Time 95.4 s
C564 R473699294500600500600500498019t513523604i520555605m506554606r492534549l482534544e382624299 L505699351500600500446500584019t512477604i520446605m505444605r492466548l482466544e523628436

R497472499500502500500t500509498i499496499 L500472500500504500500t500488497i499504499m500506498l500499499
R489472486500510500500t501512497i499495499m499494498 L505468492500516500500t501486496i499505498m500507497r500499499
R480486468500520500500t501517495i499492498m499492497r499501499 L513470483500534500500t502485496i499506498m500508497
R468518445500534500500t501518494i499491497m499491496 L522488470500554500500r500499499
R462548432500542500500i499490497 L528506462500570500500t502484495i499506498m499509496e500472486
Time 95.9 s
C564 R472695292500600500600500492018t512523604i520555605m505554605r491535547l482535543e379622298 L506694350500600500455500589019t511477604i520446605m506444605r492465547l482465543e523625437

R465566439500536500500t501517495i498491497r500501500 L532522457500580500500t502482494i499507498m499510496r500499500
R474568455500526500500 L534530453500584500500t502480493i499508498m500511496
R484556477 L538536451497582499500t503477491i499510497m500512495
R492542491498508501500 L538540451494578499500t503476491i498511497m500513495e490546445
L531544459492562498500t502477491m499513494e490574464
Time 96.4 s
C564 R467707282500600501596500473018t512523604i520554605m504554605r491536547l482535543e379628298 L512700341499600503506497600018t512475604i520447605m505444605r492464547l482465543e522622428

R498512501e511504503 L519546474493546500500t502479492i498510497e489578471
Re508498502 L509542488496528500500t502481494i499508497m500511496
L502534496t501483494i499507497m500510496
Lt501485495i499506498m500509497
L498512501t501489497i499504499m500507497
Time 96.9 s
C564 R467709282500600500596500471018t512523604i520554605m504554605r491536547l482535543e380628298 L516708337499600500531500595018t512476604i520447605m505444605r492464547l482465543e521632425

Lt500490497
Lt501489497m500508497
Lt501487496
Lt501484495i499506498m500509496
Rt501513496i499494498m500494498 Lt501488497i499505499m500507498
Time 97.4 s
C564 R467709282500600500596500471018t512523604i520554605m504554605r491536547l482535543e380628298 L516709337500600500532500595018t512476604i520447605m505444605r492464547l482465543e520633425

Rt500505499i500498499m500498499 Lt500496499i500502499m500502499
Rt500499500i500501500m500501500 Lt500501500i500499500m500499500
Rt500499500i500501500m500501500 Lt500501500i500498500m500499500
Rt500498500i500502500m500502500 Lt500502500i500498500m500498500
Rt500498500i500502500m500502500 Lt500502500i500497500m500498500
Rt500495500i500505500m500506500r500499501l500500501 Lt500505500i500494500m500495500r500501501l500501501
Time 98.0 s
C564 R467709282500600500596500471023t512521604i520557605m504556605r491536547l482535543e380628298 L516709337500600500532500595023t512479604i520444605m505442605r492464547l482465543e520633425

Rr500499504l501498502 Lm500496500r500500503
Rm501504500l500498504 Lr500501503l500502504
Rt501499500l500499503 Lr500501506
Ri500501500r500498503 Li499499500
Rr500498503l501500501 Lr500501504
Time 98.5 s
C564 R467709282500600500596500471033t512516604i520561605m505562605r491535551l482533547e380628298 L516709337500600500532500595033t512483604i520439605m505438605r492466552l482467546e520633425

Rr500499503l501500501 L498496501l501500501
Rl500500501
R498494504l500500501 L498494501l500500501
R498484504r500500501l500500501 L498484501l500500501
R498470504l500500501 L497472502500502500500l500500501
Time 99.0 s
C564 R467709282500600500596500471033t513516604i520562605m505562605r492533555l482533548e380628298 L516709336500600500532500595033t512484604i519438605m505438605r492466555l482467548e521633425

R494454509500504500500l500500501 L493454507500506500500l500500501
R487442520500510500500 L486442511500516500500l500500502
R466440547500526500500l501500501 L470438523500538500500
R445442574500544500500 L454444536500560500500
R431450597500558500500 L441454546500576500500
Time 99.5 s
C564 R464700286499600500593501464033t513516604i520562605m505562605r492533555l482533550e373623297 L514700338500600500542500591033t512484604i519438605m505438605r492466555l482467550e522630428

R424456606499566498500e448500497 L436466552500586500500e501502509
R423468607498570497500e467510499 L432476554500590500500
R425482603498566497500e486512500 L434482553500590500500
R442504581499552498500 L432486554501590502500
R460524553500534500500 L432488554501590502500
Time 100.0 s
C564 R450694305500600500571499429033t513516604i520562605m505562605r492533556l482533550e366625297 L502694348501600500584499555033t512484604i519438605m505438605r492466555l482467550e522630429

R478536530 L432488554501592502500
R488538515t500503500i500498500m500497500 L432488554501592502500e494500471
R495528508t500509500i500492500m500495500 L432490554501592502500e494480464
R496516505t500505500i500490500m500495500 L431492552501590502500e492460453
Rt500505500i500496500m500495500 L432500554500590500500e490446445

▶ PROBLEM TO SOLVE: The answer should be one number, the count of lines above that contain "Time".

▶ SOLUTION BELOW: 10